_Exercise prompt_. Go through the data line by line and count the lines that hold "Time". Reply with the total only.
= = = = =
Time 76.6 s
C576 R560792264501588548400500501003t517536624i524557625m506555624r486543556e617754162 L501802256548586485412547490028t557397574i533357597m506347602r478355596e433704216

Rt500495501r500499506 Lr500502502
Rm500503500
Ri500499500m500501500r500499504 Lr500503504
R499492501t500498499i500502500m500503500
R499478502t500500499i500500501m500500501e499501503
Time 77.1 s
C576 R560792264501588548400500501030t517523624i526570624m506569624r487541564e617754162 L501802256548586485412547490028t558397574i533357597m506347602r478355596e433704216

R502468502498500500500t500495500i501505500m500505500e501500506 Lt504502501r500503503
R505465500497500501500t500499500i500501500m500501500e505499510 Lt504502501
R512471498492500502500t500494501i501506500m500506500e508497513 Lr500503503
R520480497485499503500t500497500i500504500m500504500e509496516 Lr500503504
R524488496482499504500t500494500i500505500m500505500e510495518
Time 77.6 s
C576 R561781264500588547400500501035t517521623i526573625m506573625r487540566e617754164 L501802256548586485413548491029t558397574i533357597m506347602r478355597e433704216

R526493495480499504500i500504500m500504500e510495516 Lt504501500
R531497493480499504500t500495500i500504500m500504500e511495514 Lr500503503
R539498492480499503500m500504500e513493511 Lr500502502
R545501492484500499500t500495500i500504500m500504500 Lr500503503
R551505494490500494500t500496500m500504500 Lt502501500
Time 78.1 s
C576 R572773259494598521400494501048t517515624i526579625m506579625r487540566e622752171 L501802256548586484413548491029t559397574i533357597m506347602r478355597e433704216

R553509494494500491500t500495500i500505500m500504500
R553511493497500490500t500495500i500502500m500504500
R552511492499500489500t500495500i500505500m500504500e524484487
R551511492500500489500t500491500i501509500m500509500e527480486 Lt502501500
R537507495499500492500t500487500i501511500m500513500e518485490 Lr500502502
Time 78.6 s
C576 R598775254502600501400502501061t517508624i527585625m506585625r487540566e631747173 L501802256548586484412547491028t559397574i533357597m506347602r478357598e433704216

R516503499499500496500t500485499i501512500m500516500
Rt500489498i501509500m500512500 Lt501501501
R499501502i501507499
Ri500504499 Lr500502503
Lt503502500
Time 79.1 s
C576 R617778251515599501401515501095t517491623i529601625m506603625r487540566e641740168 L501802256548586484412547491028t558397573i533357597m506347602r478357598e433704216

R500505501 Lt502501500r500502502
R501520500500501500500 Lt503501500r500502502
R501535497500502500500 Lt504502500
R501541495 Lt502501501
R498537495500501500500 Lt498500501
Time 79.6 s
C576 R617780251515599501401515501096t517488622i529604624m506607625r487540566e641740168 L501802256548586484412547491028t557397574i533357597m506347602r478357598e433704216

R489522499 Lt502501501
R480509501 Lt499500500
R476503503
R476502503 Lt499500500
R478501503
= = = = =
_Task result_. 7